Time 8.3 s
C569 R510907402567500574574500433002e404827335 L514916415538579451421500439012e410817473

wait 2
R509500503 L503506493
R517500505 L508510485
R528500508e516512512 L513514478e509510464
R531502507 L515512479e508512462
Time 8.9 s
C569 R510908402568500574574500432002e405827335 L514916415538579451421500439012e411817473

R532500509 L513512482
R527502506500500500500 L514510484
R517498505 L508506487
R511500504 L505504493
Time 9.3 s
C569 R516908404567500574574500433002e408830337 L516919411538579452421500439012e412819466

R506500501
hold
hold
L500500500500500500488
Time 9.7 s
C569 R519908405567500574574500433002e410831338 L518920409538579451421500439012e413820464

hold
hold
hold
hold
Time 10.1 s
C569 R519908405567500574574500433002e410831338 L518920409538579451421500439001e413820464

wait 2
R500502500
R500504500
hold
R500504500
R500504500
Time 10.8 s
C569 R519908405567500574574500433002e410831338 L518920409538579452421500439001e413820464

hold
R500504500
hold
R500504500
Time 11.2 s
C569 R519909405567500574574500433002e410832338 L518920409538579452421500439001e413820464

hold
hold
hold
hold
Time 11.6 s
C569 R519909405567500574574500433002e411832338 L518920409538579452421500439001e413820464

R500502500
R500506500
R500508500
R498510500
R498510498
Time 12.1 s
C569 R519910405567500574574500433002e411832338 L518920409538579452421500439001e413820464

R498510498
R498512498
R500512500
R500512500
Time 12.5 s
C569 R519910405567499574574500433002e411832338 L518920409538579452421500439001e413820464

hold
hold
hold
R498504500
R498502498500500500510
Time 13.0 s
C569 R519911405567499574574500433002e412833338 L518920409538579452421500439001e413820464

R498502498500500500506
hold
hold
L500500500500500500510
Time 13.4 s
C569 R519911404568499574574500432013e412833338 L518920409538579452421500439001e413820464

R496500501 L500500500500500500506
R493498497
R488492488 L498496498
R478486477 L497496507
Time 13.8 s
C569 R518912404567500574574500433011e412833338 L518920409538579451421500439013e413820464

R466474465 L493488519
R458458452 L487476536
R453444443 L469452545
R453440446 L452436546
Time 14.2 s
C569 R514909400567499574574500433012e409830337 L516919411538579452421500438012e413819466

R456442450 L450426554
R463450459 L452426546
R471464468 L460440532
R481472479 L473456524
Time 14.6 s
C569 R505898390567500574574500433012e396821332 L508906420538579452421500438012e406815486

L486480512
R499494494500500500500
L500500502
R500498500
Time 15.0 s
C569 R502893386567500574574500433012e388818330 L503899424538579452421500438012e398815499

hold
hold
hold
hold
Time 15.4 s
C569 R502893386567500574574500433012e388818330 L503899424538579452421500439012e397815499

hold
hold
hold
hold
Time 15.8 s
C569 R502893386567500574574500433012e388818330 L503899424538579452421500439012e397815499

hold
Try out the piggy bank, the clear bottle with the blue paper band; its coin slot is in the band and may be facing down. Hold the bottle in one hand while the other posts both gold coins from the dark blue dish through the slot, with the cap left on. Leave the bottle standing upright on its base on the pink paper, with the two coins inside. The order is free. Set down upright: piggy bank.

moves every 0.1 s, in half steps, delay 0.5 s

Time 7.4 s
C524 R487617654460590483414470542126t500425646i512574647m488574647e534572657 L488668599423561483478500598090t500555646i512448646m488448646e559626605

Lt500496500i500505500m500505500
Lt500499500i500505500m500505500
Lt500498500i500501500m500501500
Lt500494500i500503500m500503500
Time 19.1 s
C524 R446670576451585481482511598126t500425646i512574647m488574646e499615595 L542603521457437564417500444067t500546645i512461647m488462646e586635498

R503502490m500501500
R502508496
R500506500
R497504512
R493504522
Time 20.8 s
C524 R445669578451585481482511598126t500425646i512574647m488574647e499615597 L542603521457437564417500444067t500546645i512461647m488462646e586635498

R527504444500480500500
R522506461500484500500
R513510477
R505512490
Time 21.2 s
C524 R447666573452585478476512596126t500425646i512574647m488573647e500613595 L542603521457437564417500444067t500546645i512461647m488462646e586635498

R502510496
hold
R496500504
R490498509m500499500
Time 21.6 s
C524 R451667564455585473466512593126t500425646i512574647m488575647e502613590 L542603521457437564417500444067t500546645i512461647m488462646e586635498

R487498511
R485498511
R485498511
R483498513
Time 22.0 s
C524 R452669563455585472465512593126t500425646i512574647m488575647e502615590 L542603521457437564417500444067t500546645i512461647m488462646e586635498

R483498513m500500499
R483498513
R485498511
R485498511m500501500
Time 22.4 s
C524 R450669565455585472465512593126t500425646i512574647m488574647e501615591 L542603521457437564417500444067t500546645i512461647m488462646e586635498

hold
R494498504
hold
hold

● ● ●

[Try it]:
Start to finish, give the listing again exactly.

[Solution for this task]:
Time 8.3 s
C569 R510907402567500574574500433002e404827335 L514916415538579451421500439012e410817473

wait 2
R509500503 L503506493
R517500505 L508510485
R528500508e516512512 L513514478e509510464
R531502507 L515512479e508512462
Time 8.9 s
C569 R510908402568500574574500432002e405827335 L514916415538579451421500439012e411817473

R532500509 L513512482
R527502506500500500500 L514510484
R517498505 L508506487
R511500504 L505504493
Time 9.3 s
C569 R516908404567500574574500433002e408830337 L516919411538579452421500439012e412819466

R506500501
hold
hold
L500500500500500500488
Time 9.7 s
C569 R519908405567500574574500433002e410831338 L518920409538579451421500439012e413820464

hold
hold
hold
hold
Time 10.1 s
C569 R519908405567500574574500433002e410831338 L518920409538579451421500439001e413820464

wait 2
R500502500
R500504500
hold
R500504500
R500504500
Time 10.8 s
C569 R519908405567500574574500433002e410831338 L518920409538579452421500439001e413820464

hold
R500504500
hold
R500504500
Time 11.2 s
C569 R519909405567500574574500433002e410832338 L518920409538579452421500439001e413820464

hold
hold
hold
hold
Time 11.6 s
C569 R519909405567500574574500433002e411832338 L518920409538579452421500439001e413820464

R500502500
R500506500
R500508500
R498510500
R498510498
Time 12.1 s
C569 R519910405567500574574500433002e411832338 L518920409538579452421500439001e413820464

R498510498
R498512498
R500512500
R500512500
Time 12.5 s
C569 R519910405567499574574500433002e411832338 L518920409538579452421500439001e413820464

hold
hold
hold
R498504500
R498502498500500500510
Time 13.0 s
C569 R519911405567499574574500433002e412833338 L518920409538579452421500439001e413820464

R498502498500500500506
hold
hold
L500500500500500500510
Time 13.4 s
C569 R519911404568499574574500432013e412833338 L518920409538579452421500439001e413820464

R496500501 L500500500500500500506
R493498497
R488492488 L498496498
R478486477 L497496507
Time 13.8 s
C569 R518912404567500574574500433011e412833338 L518920409538579451421500439013e413820464

R466474465 L493488519
R458458452 L487476536
R453444443 L469452545
R453440446 L452436546
Time 14.2 s
C569 R514909400567499574574500433012e409830337 L516919411538579452421500438012e413819466

R456442450 L450426554
R463450459 L452426546
R471464468 L460440532
R481472479 L473456524
Time 14.6 s
C569 R505898390567500574574500433012e396821332 L508906420538579452421500438012e406815486

L486480512
R499494494500500500500
L500500502
R500498500
Time 15.0 s
C569 R502893386567500574574500433012e388818330 L503899424538579452421500438012e398815499

hold
hold
hold
hold
Time 15.4 s
C569 R502893386567500574574500433012e388818330 L503899424538579452421500439012e397815499

hold
hold
hold
hold
Time 15.8 s
C569 R502893386567500574574500433012e388818330 L503899424538579452421500439012e397815499

hold
Try out the piggy bank, the clear bottle with the blue paper band; its coin slot is in the band and may be facing down. Hold the bottle in one hand while the other posts both gold coins from the dark blue dish through the slot, with the cap left on. Leave the bottle standing upright on its base on the pink paper, with the two coins inside. The order is free. Set down upright: piggy bank.

moves every 0.1 s, in half steps, delay 0.5 s

Time 7.4 s
C524 R487617654460590483414470542126t500425646i512574647m488574647e534572657 L488668599423561483478500598090t500555646i512448646m488448646e559626605

Lt500496500i500505500m500505500
Lt500499500i500505500m500505500
Lt500498500i500501500m500501500
Lt500494500i500503500m500503500
Time 19.1 s
C524 R446670576451585481482511598126t500425646i512574647m488574646e499615595 L542603521457437564417500444067t500546645i512461647m488462646e586635498

R503502490m500501500
R502508496
R500506500
R497504512
R493504522
Time 20.8 s
C524 R445669578451585481482511598126t500425646i512574647m488574647e499615597 L542603521457437564417500444067t500546645i512461647m488462646e586635498

R527504444500480500500
R522506461500484500500
R513510477
R505512490
Time 21.2 s
C524 R447666573452585478476512596126t500425646i512574647m488573647e500613595 L542603521457437564417500444067t500546645i512461647m488462646e586635498

R502510496
hold
R496500504
R490498509m500499500
Time 21.6 s
C524 R451667564455585473466512593126t500425646i512574647m488575647e502613590 L542603521457437564417500444067t500546645i512461647m488462646e586635498

R487498511
R485498511
R485498511
R483498513
Time 22.0 s
C524 R452669563455585472465512593126t500425646i512574647m488575647e502615590 L542603521457437564417500444067t500546645i512461647m488462646e586635498

R483498513m500500499
R483498513
R485498511
R485498511m500501500
Time 22.4 s
C524 R450669565455585472465512593126t500425646i512574647m488574647e501615591 L542603521457437564417500444067t500546645i512461647m488462646e586635498

hold
R494498504
hold
hold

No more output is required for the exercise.